A study by Frost & Sullivan predicts that revenue for the U.S. ambulatory electronic health record (EHR) market will double from $1.3 billion in 2009 to an estimated $2.6 billion in 2012. Further, by 2013, the market will reach its peak, posting revenue of $3 billion. However, by 2016 market saturation will have occurred and revenue is expected to fall to $1.4 billion.
Published this month, the U.S. Ambulatory EHR Market report said that, while the federal funds from the American Recovery and Reinvestment Act of 2009 and the Medicare and Medicaid EHR incentive programs are contributing to the acceleration of EHR adoption, there are other factors such as the need to improve safety and the drive to build greater efficiency into physician workflows that are important drivers in the adoption of EHRs.
"I think the number one driver [of ambulatory EHR adoption] is the change in reimbursement, the fact that it is becoming so complicated to document the process of care to get paid by the government as well as commercial payers," said Nancy Fabozzi, a senior industry analyst at Frost & Sullivan and the report's author. "Everybody thinks that fee-for-service is doomed and we have to have a new system of reimbursing physicians for the quality of care instead of the quantity of care because costs are exploding."
In an interview with InformationWeek, Fabozzi said another reason for the adoption of ambulatory EHRs is that many providers have practice management systems that are old and need to be updated as they move to ICD-10 and HIPAA 5010 requirements.
She also said that there has been an ongoing upward trajectory in the adoption of EHRs for the past decade, albeit slow prior to the injection of federal funds to jumpstart EHR adoption.
"It's been slow but it has been a continual upward trajectory. That train was moving anyway, but it's now moving a little bit faster because of the policies of the Obama administration. If you're pumping $40 billion into a marketplace it's going to have some impact," Fabozzi added.
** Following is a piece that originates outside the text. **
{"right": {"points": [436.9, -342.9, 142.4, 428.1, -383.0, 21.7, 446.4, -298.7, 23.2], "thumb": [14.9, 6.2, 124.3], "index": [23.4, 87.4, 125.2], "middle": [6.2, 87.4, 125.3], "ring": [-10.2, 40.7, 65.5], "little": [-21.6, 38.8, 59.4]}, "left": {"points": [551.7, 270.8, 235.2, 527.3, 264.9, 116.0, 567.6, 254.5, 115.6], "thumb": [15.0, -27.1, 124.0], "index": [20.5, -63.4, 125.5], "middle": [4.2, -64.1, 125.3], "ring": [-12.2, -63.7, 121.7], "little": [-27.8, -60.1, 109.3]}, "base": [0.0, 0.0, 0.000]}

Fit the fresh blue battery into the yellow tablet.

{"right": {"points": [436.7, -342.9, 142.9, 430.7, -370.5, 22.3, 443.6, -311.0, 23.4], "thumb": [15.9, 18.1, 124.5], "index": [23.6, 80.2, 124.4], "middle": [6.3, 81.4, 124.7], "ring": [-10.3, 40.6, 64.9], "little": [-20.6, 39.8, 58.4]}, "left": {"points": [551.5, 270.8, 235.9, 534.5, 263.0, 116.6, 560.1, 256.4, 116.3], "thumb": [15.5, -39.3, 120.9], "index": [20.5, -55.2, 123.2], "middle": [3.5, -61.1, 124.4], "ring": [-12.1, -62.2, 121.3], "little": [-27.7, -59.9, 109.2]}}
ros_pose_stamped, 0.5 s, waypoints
Over the past year, the Health Information Technology for Economic and Clinical Health (HITECH) Act has significantly increased public awareness around the issue of EHRs. In addition to direct payments to physicians and hospitals for the meaningful use of EHRs, HITECH will indirectly stimulate the market by enticing additional stakeholders like commercial payers, professional medical societies, healthcare manufacturers, and various nonprofit organizations to help physicians and other providers successfully adopt IT in their practices.